Overall considering all the present findings and the technical aspects of each binarization techniques, looking at the automatic thresholding techniques, it appears that the winning approaches are those which somehow comprise a cross-check with the original image. Indeed, Mean thresholding approach, merely based on the distribution of the grayscale values of each image, calculates a “personalized” threshold value for each image, thus accurately preserving the morphological distribution of retinal capillaries. On the other side, the reason below the success of Huang, Li and Percentile thresholding techniques might lie in the fact that all these techniques include different approaches to check the distance between the grayscale original image and its binarized version26. On the other side, the lack of similar variance values distribution, the failure in adopting entropy maximization techniques and other possible reasons requiring further investigations might justify the unsuccessful results of the other tested thresholding approaches26.

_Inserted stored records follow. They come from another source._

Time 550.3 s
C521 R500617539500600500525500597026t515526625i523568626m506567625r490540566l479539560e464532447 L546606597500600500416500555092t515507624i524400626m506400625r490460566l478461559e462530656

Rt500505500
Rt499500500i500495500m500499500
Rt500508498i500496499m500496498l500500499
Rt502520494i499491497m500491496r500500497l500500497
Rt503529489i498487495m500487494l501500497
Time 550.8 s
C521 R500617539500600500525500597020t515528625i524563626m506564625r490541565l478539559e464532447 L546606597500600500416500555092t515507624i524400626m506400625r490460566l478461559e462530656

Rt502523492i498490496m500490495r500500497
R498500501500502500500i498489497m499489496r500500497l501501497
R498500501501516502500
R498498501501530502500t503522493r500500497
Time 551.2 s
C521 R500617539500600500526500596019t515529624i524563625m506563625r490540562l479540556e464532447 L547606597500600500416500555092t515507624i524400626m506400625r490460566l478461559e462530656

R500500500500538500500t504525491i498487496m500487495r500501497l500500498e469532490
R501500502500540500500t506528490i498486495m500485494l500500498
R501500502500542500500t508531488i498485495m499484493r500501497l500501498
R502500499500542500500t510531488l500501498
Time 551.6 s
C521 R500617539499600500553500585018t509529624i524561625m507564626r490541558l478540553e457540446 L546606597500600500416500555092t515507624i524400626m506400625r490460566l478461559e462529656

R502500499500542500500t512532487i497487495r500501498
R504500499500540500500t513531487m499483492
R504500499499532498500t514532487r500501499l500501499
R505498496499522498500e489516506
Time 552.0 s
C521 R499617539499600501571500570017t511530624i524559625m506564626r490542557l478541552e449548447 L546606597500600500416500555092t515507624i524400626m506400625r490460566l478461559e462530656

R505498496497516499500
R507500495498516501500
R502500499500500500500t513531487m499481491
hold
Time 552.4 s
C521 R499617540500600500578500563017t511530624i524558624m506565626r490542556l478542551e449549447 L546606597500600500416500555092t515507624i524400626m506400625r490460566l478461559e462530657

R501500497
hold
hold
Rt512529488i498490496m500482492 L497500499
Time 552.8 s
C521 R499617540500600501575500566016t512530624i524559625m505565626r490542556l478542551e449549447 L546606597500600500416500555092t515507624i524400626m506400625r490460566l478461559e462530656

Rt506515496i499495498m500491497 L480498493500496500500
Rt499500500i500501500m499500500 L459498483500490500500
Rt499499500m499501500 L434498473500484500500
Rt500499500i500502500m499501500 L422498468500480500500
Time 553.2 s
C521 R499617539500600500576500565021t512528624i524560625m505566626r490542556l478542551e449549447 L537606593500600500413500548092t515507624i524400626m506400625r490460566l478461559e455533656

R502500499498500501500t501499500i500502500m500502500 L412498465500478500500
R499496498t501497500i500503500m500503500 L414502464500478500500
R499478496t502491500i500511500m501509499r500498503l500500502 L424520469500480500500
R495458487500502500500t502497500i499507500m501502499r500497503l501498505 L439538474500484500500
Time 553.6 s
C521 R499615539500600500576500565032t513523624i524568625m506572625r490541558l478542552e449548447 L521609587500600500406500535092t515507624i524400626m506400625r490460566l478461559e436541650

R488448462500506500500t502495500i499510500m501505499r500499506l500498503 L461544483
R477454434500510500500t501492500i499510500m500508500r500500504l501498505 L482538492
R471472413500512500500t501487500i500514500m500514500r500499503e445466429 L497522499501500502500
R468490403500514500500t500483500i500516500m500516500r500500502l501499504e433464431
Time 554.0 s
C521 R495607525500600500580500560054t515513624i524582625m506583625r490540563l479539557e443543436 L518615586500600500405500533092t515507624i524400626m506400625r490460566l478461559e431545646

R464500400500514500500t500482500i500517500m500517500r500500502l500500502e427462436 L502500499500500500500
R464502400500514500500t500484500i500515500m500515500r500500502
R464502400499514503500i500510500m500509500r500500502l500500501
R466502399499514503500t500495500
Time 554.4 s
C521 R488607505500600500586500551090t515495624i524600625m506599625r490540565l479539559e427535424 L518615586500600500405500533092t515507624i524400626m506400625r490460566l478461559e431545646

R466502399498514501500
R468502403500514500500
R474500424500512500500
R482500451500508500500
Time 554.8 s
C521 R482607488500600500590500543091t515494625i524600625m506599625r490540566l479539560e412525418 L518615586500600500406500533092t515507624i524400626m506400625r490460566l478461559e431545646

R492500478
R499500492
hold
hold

We are aware that our study is potentially affected by possible limitations. A strong point of our investigation is the inclusion of several thresholds, with respect to other papers testing fewer binarization techniques. Moreover, compared to previous studies, we included remarkably higher number of eyes and quantitative OCTA metrics, although we acknowledge that the reliability of our findings would have benefit from the inclusion of higher number of eyes. A major limitation of the study is the lack of an objective reference to verify each binarization technique. In our paper, we compared our findings with “Mean” threshold, which is the most used binarization techniques and we also used the percentage of overlapping with the original OCTA reconstruction. However, we are aware that the use of histologic confirmation or the adoption of a properly built phantom would have improved the accuracy of our investigation. From this point of view, future studies should be conducted employing these kinds of references. Another weak point is the absence of tests including different OCTA devices, as well as the absence of multiple testing of the same device in order to assess intra-device reproducibility. From this point of view, we are encouraged by previous evidence reporting high reliability and reproducibility disclosed by Topcon Triton device27. Furthermore, several other thresholds techniques exist, which might potentially provide useful data. For this reason, further studies should assess the impact of thresholding techniques on different OCTA devices, including higher number of binarization thresholds. In addition, our FAZ analyses were mainly focused on the accuracy of FAZ detection after binarization process, without considering FAZ area measurement. This choice was done because of several thresholding techniques resulted poorly reliable in detecting FAZ, thus irremediably compromising FAZ area estimation. On the other side, the percentage of overlapping may be considered a reliable measure of output reliability. Furthermore, we included only high-quality data, poorly affected by artifacts, and our Fixed threshold was established exclusively on these healthy data. Future studies should be conducted including also images affected by different artifacts, together with eyes affected by retinal diseases.

In conclusion, our study reported Huang, Li, Mean and Percentile thresholds as highly reliable binarization techniques to be employed in OCTA quantitative metrics calculation and in FAZ detection. Although possibly influenced by graders’ experience, Fixed threshold turned out to be highly efficient and poorly underestimating VD measurement.